Macrolide resistance by efflux due to the msrA/msrB gene was only found in MSSA isolates (14/358; 13%). This is in contrast to the results of Lina et al.,7 who detected the msrA/msrB gene in both MSSA and MRSA isolates. Moreover, they found the gene in only 2.1% of the 144 S. aureus strains tested. In line with their observations, however, we found no combination of msrA/msrB with other macrolide resistance determinants. To date, three S. aureus isolates have been found to harbour esterase activity-hydrolysing macrolides and a macrolide efflux system.4
The ermB gene was the most prevalent resistance determinant found in erythromycin-resistant E. faecium isolates, followed by ermA (93% versus 4%). The combination of ermA and ermB was detected in two of 75 isolates (3%). Jensen and colleagues recently analysed 113 erythromycin-resistant enterococcal isolates of human and animal origin and found the ermB gene to be present in 88%.11
The frequency of isolates that displayed erythromycin resistance in the absence of one of the six resistance genes tested for ranged between 4.5% and 8.6% in the five groups of isolates analysed. This implies that other mechanisms contribute to macrolide resistance in S. aureus and E. faecium.
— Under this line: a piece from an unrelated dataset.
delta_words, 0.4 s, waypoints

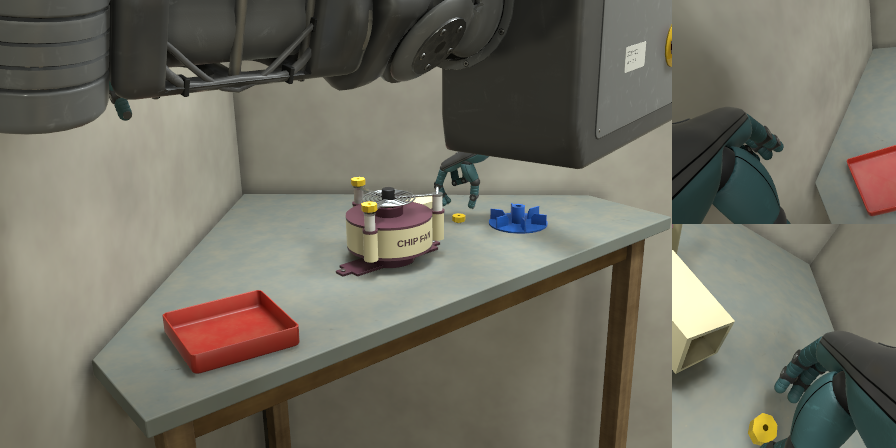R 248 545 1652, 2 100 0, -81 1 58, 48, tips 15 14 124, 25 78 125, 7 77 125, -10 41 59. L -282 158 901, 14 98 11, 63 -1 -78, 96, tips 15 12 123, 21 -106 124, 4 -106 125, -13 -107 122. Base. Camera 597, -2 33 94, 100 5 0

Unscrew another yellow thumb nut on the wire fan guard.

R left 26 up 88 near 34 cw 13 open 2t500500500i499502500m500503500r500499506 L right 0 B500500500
In summary, resistance to erythromycin in S. aureus isolates from French hospitals was due mainly to the presence of ermA and ermC genes. The ermA gene was more common in MRSA isolates, mainly in strains with a constitutive MLSB expression, than in MSSA isolates, whereas ermC was more common in MSSA isolates, mainly in strains with inducible expression. Only a few strains had the ereB or ermB gene, while macrolide resistance by efflux due to the msrA gene was more common, but only detectable in MSSA. In contrast to S. aureus, erythromycin resistance in E. faecium was almost exclusively due to the presence of the ermB gene.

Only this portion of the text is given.